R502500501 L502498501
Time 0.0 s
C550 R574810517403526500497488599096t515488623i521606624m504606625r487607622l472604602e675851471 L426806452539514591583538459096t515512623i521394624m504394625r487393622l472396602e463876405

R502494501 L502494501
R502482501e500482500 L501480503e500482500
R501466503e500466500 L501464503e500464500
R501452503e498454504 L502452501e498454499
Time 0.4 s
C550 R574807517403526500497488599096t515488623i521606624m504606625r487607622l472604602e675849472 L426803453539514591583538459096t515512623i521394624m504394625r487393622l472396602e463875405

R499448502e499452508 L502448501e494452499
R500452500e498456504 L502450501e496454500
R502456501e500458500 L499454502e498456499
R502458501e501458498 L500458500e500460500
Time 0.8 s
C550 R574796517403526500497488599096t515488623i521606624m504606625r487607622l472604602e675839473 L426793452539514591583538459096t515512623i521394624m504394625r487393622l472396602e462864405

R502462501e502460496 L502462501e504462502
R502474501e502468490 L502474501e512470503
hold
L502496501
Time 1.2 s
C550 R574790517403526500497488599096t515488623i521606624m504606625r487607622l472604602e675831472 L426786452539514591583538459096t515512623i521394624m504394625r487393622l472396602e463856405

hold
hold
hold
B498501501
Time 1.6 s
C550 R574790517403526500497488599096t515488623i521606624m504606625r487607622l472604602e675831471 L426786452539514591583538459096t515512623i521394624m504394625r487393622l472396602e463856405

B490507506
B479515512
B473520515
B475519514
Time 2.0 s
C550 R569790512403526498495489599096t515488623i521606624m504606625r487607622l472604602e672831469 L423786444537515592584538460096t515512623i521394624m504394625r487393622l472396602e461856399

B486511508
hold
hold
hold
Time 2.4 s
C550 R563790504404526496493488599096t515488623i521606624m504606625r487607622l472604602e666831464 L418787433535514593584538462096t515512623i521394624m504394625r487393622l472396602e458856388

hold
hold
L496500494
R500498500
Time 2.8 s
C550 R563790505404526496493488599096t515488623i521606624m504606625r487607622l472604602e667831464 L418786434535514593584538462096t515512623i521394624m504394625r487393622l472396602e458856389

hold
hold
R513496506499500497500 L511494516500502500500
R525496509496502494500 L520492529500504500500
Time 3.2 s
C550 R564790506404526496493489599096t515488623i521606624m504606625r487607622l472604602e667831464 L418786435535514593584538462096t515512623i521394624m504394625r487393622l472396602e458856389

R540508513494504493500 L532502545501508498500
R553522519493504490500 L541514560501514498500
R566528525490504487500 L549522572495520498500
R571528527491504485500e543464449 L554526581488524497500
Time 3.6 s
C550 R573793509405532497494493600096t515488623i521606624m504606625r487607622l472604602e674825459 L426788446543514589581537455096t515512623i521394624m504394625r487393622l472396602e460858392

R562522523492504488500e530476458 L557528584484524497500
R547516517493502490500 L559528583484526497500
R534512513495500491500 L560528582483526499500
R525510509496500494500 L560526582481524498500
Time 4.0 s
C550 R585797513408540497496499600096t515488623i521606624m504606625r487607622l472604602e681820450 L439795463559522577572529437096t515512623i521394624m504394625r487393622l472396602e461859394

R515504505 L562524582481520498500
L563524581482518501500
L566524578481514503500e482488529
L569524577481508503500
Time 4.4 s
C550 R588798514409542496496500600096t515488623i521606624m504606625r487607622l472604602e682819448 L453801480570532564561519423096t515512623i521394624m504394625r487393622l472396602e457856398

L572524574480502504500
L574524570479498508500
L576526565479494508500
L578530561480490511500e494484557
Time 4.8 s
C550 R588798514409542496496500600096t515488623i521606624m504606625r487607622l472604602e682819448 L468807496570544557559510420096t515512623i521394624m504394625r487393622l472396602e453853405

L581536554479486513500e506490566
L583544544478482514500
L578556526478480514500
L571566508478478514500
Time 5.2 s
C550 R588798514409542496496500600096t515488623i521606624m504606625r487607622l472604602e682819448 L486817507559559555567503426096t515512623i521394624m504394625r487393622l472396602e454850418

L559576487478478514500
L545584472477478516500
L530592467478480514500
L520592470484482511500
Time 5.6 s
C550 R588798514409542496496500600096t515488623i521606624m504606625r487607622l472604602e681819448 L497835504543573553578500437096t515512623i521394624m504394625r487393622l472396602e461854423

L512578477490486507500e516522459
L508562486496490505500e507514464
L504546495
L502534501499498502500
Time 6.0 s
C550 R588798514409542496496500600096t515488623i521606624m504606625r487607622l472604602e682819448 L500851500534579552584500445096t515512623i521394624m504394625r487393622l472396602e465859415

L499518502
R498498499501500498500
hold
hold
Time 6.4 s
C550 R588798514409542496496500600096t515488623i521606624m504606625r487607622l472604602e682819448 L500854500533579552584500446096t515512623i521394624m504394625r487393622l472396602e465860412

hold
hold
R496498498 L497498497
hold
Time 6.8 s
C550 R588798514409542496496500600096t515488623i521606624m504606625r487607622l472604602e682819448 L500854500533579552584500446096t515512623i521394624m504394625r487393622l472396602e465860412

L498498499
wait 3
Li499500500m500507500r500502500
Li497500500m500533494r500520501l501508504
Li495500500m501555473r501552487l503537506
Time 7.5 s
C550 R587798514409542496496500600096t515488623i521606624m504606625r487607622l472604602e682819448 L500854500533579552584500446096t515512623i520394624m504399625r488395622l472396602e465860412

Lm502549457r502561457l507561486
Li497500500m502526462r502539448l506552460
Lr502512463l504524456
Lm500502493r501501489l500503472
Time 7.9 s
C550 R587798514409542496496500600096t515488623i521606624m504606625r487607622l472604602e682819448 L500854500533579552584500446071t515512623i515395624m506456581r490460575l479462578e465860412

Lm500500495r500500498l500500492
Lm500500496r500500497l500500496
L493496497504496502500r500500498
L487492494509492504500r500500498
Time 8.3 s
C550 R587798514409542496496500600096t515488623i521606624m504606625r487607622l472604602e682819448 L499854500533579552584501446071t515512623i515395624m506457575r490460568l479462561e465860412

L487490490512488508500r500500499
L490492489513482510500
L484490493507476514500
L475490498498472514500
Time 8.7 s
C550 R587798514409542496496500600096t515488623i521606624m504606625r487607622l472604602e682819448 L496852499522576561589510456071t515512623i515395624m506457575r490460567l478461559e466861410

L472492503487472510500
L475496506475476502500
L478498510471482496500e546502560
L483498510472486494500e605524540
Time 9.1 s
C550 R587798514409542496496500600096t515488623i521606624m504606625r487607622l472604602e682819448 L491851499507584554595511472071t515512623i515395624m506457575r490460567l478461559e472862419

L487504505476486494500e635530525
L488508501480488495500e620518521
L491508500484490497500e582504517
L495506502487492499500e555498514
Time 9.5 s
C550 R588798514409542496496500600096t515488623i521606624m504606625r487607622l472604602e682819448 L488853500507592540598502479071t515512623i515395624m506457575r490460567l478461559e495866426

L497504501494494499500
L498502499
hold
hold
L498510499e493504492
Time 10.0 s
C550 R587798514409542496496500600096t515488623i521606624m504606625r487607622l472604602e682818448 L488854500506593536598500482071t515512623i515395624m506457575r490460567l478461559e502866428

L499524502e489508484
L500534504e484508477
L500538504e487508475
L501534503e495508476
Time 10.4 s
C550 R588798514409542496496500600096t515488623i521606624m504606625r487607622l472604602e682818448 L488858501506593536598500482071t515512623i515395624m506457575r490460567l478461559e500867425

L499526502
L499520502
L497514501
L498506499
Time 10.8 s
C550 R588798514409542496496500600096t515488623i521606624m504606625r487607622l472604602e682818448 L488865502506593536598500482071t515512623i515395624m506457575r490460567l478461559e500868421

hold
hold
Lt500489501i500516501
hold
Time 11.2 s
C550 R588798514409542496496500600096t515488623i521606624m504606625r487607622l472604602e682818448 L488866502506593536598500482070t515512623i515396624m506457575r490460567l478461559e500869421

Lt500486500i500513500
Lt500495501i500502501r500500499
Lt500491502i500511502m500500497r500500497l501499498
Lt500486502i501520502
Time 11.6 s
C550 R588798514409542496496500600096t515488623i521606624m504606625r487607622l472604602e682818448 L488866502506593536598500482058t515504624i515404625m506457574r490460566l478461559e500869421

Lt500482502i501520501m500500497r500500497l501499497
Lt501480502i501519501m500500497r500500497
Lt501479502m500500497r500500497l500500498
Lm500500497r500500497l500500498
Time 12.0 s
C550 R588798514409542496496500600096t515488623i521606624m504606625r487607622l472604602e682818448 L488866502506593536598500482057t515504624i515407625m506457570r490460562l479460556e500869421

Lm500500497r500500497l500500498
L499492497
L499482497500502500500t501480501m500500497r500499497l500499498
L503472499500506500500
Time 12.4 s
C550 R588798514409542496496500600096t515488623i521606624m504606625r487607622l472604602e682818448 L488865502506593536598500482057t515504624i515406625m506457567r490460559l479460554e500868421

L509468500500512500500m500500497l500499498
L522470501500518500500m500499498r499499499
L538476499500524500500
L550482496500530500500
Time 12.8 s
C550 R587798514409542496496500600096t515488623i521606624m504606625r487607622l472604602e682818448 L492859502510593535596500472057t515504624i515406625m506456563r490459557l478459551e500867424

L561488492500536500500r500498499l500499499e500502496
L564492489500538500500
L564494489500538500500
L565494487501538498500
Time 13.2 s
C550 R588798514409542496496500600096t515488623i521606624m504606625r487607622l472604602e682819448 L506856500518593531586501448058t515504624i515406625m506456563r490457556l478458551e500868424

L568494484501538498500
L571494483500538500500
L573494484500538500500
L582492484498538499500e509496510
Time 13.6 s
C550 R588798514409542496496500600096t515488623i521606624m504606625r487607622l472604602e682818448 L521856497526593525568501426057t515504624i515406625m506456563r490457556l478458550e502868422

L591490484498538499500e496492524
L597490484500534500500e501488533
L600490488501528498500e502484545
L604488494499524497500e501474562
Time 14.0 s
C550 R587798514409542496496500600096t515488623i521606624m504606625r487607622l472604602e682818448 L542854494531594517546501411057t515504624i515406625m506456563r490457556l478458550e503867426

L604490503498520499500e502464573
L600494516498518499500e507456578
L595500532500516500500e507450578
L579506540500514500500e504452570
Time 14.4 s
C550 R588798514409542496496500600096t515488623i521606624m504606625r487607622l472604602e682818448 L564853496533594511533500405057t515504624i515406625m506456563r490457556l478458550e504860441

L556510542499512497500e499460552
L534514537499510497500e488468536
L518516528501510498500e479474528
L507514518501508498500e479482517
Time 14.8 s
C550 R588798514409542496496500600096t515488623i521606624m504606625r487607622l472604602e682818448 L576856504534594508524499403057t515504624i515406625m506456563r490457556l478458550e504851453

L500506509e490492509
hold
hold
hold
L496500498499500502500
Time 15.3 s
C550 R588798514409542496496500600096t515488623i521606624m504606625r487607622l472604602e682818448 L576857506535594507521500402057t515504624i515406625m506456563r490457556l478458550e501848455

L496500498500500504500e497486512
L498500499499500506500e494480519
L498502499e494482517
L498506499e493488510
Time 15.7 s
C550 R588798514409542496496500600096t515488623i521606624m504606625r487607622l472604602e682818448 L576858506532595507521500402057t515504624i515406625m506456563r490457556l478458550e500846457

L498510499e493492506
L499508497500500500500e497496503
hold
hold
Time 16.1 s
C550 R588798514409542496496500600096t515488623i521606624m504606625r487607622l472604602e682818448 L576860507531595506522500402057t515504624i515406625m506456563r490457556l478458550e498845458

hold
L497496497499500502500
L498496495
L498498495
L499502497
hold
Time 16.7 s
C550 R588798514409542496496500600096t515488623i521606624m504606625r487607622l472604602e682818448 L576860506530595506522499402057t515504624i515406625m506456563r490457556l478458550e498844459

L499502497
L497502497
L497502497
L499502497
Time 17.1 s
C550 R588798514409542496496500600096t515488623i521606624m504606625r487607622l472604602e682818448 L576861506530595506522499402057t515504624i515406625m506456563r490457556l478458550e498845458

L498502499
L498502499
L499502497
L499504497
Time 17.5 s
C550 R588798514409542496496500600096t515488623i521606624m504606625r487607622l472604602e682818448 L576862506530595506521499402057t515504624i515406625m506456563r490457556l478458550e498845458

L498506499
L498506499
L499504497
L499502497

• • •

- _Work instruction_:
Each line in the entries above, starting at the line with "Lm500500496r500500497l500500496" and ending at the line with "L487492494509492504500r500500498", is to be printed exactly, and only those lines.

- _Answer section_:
Lm500500496r500500497l500500496
L493496497504496502500r500500498
L487492494509492504500r500500498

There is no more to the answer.